Sólo soy un profesor Filosofía que ha creído siempre que es el espejo del lenguaje el lugar donde anida y vuela el conocimiento. Intentaré, pues, cumplir una vez más con su oficio en una breve reflexión sobre uno de los aspectos de la comunicación y las palabras.
La filosofía, como es sabido, se inició con el asombro —thaumasía—. Una extrañeza ante el mundo que los seres humanos intentaban comprender, asimilar, decir. Un asombro provocado por la experiencia de vivir, de sentir y, al mismo tiempo, por conocer el significado de todo aquello que rodeaba cada existencia. También el significado de las palabras. Por ello fue la filología el descubrimiento de la diferencia entre lo que decimos y lo que queremos decir.
El asombro implicó una distancia, una lejanía de todo lo que nos asombraba. Y esa distancia creada por la necesidad del «todavía no saber», ese maravilloso dominio de abstracciones, dio lugar a la theoría. Teoría significó mirada, visión, que requería ser interpretada, ser dicha. El hallazgo de ese dominio que se extendía desde nuestros sentidos, nuestros ojos, hasta el posible objeto real del que desconocíamos su significado, su contenido, creó el lugar teórico donde se fundó la cultura, la paideía; el campo donde floreció el universo del lenguaje.
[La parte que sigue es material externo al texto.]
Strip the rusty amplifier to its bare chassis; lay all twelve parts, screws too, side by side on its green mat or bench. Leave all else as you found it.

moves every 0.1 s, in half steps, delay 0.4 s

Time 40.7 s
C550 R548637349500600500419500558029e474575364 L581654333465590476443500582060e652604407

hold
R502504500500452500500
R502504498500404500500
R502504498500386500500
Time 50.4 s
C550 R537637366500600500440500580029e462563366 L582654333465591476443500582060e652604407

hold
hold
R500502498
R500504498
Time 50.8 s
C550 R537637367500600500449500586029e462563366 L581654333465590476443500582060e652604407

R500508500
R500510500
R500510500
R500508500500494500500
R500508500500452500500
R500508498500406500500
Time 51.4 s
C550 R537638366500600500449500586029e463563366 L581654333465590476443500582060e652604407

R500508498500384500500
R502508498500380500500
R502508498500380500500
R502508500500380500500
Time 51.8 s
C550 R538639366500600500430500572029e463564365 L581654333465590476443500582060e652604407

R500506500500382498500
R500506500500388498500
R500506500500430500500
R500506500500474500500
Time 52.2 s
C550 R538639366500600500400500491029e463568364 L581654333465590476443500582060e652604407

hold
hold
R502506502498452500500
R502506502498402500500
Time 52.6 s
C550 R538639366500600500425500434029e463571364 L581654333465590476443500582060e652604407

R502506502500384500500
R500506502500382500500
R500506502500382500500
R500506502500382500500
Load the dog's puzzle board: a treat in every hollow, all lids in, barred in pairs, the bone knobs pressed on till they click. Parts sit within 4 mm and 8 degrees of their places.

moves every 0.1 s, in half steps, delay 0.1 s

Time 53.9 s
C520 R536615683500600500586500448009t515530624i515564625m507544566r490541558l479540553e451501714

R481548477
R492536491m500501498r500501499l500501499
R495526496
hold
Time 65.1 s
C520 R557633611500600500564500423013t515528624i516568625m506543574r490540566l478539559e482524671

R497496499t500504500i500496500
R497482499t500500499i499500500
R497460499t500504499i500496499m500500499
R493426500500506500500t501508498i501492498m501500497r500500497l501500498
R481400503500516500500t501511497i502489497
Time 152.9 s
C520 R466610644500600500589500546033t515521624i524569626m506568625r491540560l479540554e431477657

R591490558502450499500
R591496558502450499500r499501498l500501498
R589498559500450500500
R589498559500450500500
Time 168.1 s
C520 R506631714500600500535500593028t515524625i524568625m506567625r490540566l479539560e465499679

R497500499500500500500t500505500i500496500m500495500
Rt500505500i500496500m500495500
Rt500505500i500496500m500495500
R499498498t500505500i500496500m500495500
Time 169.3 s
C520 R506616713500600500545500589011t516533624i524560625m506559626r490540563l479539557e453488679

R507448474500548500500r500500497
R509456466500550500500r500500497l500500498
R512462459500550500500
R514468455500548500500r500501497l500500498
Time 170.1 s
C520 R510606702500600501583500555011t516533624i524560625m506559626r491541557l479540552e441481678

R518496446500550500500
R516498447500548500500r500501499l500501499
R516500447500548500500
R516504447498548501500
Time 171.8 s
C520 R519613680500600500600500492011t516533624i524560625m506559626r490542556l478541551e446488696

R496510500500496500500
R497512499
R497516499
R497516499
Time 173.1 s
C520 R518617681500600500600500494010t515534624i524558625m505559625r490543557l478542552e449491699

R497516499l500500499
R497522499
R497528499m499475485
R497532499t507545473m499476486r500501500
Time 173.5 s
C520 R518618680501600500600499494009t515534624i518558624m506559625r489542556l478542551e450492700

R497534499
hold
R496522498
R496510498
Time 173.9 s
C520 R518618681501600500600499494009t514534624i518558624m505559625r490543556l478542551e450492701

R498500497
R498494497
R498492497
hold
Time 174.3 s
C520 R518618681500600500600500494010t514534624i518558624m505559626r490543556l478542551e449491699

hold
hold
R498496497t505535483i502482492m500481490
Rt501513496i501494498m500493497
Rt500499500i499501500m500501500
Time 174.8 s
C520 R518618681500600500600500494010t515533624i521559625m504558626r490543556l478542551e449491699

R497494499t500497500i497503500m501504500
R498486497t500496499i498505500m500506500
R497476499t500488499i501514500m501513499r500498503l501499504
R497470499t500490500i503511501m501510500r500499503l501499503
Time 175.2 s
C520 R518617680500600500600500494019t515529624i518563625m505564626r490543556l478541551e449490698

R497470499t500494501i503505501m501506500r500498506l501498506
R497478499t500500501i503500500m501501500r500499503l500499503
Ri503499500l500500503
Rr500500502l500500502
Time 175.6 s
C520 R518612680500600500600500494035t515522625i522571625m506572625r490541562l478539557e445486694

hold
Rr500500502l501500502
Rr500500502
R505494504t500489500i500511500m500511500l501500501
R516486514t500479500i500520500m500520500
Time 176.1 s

Un territorio intermedio que construido por el asombro y la pasión de conocimiento, acabó consolidándose en palabras, origen de comunicación y solidaridad. Ese despertar al saber, al decir; ese nacimiento al espacio ideal del lenguaje, estableció el exclusivo principio de la humanización. Una humanización que fue incorporando el inmenso continente de lo que decíamos sobre el mundo, y en el que ese decir iba entrando en nuestra alma que «es todas las cosas», — según la expresión de «los primeros que filosofaron»— y que puede «decir todas las cosas». Un decir que se asentó en cada individuo y que, muchas veces, aun sin ser consciente de ello, le hizo estar en la realidad, construir la realidad y, de paso, construirse a sí mismo.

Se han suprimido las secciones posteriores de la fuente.